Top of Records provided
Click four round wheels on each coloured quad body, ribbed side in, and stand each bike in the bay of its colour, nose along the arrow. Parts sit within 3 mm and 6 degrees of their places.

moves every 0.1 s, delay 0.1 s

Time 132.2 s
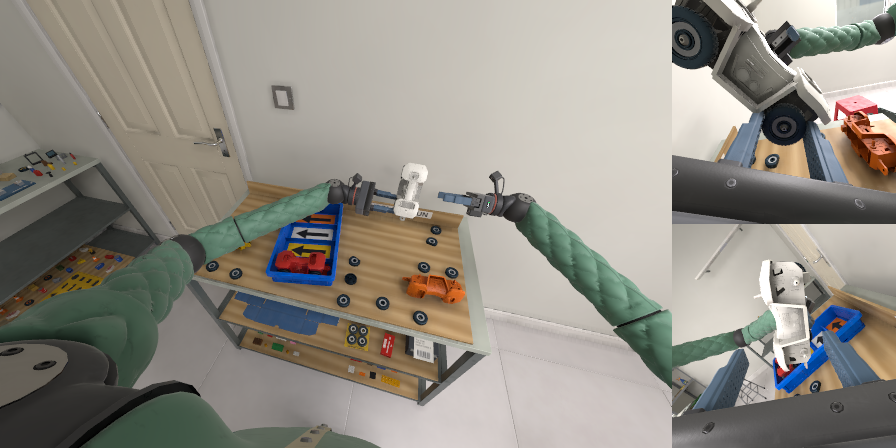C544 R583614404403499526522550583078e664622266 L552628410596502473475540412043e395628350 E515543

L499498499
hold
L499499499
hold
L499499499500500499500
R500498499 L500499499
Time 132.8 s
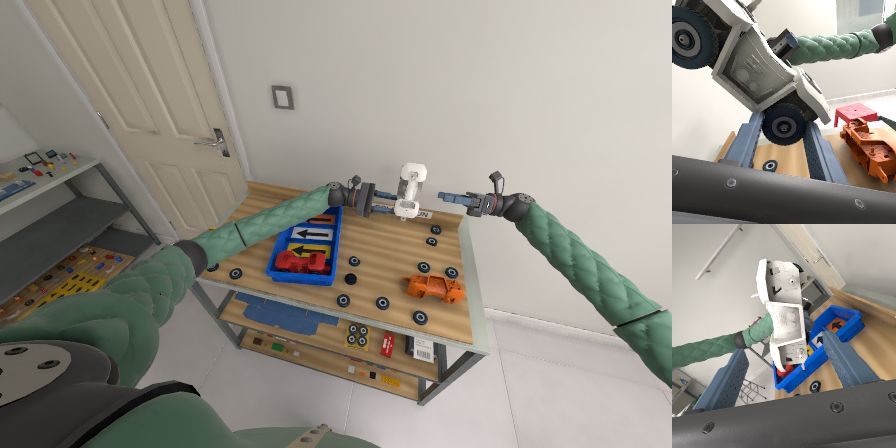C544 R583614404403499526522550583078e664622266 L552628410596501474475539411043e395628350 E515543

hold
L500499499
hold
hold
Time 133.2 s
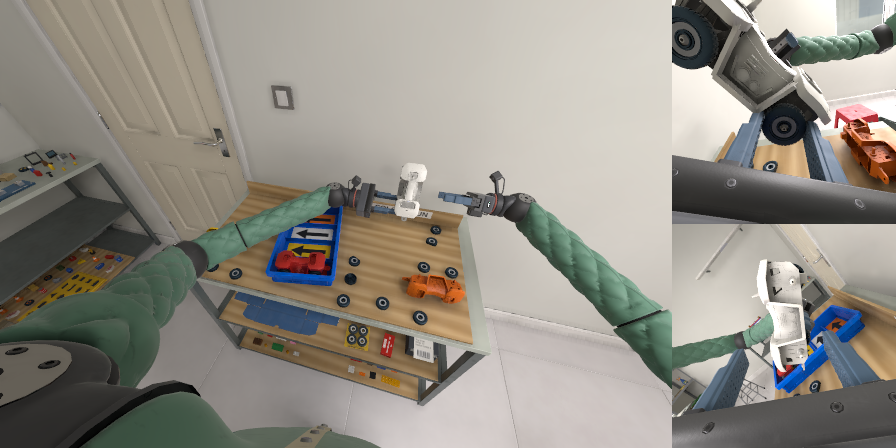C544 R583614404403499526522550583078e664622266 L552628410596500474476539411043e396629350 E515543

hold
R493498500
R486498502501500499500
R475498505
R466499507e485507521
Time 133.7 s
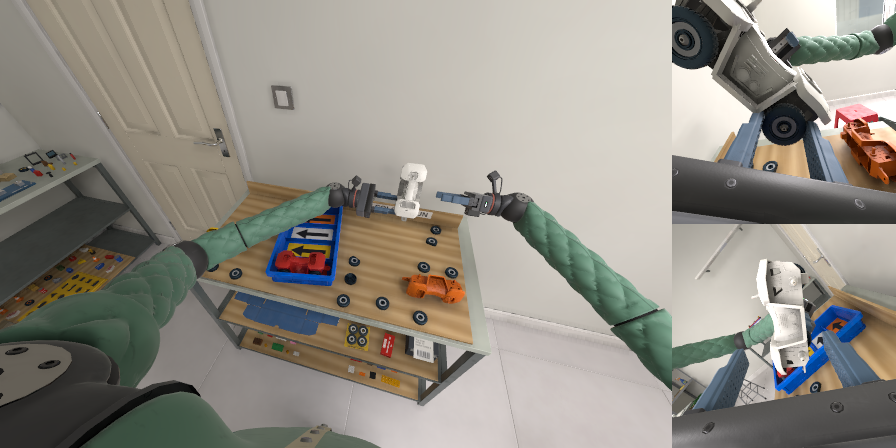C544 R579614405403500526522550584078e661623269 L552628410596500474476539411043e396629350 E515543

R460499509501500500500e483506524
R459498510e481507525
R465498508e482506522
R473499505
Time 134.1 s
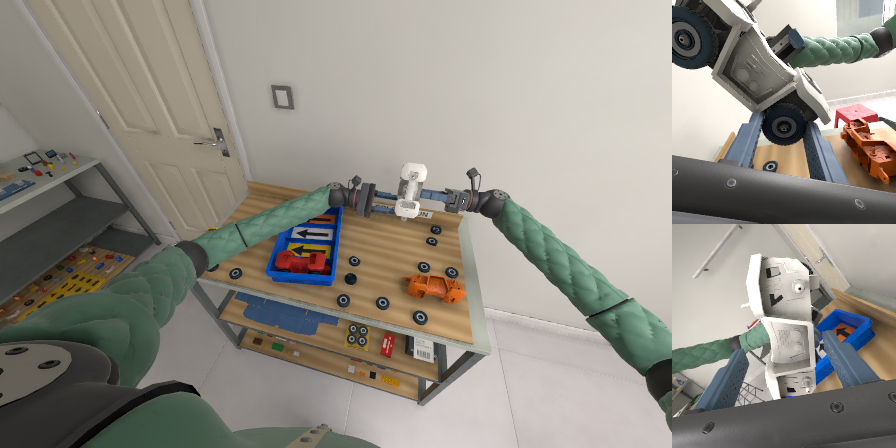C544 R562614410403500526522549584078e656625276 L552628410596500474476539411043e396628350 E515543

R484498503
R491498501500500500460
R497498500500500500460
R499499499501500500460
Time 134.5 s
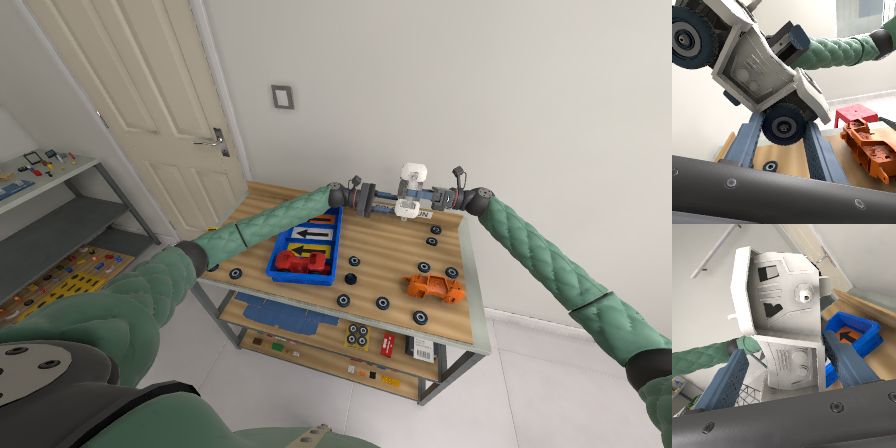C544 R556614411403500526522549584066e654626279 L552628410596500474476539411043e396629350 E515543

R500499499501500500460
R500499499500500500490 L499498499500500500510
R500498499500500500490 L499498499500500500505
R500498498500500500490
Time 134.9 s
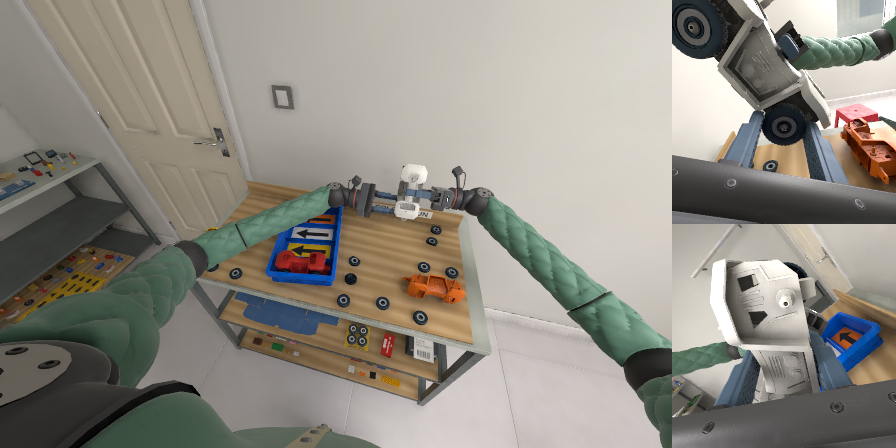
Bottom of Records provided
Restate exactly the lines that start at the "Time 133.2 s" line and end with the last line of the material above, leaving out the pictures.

Time 133.2 s
C544 R583614404403499526522550583078e664622266 L552628410596500474476539411043e396629350 E515543

hold
R493498500
R486498502501500499500
R475498505
R466499507e485507521
Time 133.7 s
C544 R579614405403500526522550584078e661623269 L552628410596500474476539411043e396629350 E515543

R460499509501500500500e483506524
R459498510e481507525
R465498508e482506522
R473499505
Time 134.1 s
C544 R562614410403500526522549584078e656625276 L552628410596500474476539411043e396628350 E515543

R484498503
R491498501500500500460
R497498500500500500460
R499499499501500500460
Time 134.5 s
C544 R556614411403500526522549584066e654626279 L552628410596500474476539411043e396629350 E515543

R500499499501500500460
R500499499500500500490 L499498499500500500510
R500498499500500500490 L499498499500500500505
R500498498500500500490
Time 134.9 s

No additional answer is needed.